U.S.-traded spot Ethereum exchange-traded funds (ETFs) saw net inflows of over $240.3 million on Wednesday, outpacing the $164.5 million in Bitcoin ETF inflows. This was the 18th consecutive day of positive inflows into spot Ethereum ETFs.
$240 Million Inflow into Spot Ethereum ETFs: Outpacing Bitcoin
BlackRock’s ETHA fund led the way with $163.6 million in inflows on Wednesday, followed by Fidelity’s FBTC fund with $37.28 million, according to data provider SoSoValue. Grayscale’s Mini Ethereum Trust and ETHE funds also saw positive inflows, while Bitwise’s BITW fund also joined the list.
Interest in ETH ETFs Increases on DeFi and Regulation Signals
The U.S. Securities and Exchange Commission’s (SEC) greenlight of potential exemptions for DeFi has driven investor interest in Ethereum, according to Nick Ruck, Director of Research at LVRG. “While Bitcoin is breaking records and altcoins saw all-time highs last year, investors now believe Ethereum is still undervalued,” he said.

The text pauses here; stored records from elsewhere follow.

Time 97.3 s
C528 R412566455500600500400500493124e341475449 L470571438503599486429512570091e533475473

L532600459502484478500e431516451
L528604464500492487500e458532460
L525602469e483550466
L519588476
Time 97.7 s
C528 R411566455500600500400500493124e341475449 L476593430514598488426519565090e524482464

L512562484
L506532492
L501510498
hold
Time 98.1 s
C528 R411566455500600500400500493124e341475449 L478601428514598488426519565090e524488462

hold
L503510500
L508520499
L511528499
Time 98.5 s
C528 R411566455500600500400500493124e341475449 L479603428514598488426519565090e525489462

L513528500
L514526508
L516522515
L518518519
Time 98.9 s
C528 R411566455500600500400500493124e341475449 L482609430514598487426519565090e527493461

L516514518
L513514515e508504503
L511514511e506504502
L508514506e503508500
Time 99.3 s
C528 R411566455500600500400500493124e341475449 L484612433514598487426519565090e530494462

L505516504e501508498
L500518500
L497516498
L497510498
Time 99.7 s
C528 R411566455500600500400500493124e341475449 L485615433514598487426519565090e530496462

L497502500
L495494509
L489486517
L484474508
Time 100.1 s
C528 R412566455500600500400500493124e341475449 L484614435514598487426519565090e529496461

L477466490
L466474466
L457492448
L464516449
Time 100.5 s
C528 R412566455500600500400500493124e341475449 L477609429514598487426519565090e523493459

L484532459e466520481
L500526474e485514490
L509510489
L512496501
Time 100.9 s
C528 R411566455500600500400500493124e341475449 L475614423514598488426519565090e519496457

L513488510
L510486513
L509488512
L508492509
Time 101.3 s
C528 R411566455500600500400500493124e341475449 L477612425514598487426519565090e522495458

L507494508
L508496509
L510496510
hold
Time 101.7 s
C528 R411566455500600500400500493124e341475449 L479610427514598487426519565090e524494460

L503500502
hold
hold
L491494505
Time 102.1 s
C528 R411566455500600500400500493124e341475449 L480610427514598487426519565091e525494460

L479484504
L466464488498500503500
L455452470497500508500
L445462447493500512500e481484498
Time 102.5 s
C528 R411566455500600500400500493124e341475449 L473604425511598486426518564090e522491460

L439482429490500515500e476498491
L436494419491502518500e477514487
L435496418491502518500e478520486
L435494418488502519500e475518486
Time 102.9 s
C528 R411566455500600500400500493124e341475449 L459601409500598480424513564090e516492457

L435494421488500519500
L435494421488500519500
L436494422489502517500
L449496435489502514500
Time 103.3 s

SEC Commissioner Paul Atkins, speaking at the agency’s recent Crypto Task Force meeting, emphasized the need to protect personal property in the digital environment and made statements in favor of DeFi. These statements, along with stablecoin regulations and private sector developments, have strengthened interest in Ethereum.
Ethereum Derivatives Trading Surpasses Bitcoin
Ethereum’s derivatives trading volume has surpassed $106 billion, surpassing Bitcoin’s $80.5 billion volume on the same day, according to Coinglass data, reflecting the growing interest of institutional investors in the ETH ecosystem.
The ETH price rose above $2,800 on Wednesday, reaching its highest level since February, but is down 0.34% in the last 24 hours to trade at $2,769.
The Pectra upgrade, which went live earlier in the year, rekindled developer interest by addressing the inherent issues with the Ethereum network, such as scalability and cost efficiency.